The boy lunged at the door, but Michael stood in front of him. A stern look painted the man’s face. The old man liked to wear his hair in a bun, something Lucian never paid much attention to, but now Michael’s hair was down. It had been down ever since they sat down for dinner. Locks of dark hair covered the pained expression on his face.
Lucian reached for the door knob. But his father gripped his wrist like a vice.
“Stop!” He commanded, a low growling voice. Lucian yanked his hand away as Michael continued. “Go pack your stuffs, they’ll come to pick you up tomorrow.”
Lucian envisioned the grim truck coming here the next morning. A cold antagonising bench waiting for him to sit in like a prisoner. As far as he was concerned, his life was over. And so, in a bid to fight for his freedom, Lucian bolted at the door, only for Michael to push him back down.
But this time, Lucian didn’t stop, he stomped up and pushed against his father. They jumped at each other like dogs fighting over nothing, disregarding mother’s crying pleas for them to stop.
“I just want a normal life!” Lucian screamed at the top of his lungs.
At this point, Michael had enough of this disrespect, and he shouted. “And I just wanted a normal son! But we don’t just magically get what we want now, do we? THAT’S LIFE! THE SOONER YOU LEARN THAT THE BETTER!”
“Michael!” Mother screamed at dad, dress crumpled between her fingers. Her eyes bloodshot and damp with tears. Michael looked at her, anger mixed with regrets webbed across his features.
Lucian stood back in horror. This was the man that taught him everything he knew; that laughed with him through his childhood; who taught him to ride horses and tie shoelaces. Dad inched forward, fist clenched and slightly shivering. There were battles being fought on his face and behind his quivering, reddened eyes.
“Michael! Stop!” Lucian’s mother held her son in her arms, pleading. “My sweet, listen to your father please I’m begging you! I’ll explain later. But right now you need to calm down, love, alright? Calm, child.”

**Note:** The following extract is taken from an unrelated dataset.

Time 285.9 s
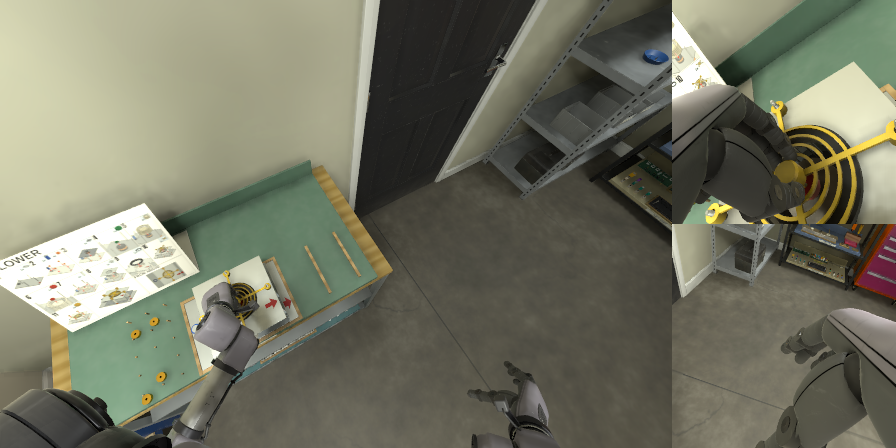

Lucian was caught in a trance. His father’s words were ringing in his mind like a train running over every little happy memory he had. His mother’s face was wrecked with tears and… and… he couldn’t register anything else. Right now, all he cared about was to run away. And that was exactly what he did…
Lucian yanked away from his mother and lunged towards the door, mind focused on that singular purpose. His eyes flared up a mystical purple. They were burning, from the tears? Or from the magic. He didn’t know, and didn’t care.
Michael rushed up to stop him and in instinct, Lucian raised his hand up to push his father away from the door.
Just then…
The tips of his fingers were burning, his skin sizzling in a tingling sensation, they were glowing. Michael was facing those outstretched fingers, staring down his terrified son in horrible realisation. Lucian’s mind screamed for his own body to stop. But…
Blood splattered onto the wall and the door, staining them in a spiralling crimson. Lucian stared through the hole in Michael’s chest cavity before the man collapsed onto the floor. Complete silence engulfed the family. Ashen purple smoke lingered on Lucian’s finger.
Oh no… Gods no, please don’t let this be real!
Mother’s scream was the only sound filling Lucian’s remaining ear as he ran away from the house in terror.
His heart was screaming for him to stop but Lucian’s feet kept running. The sky above shone with a billion stars watching over him. He ran as far as his feet would take him, into the great unknown of the night, into the dark woods across the bridge towards Fort Liguras and the Academy beyond it.
And into the murky future that awaited him.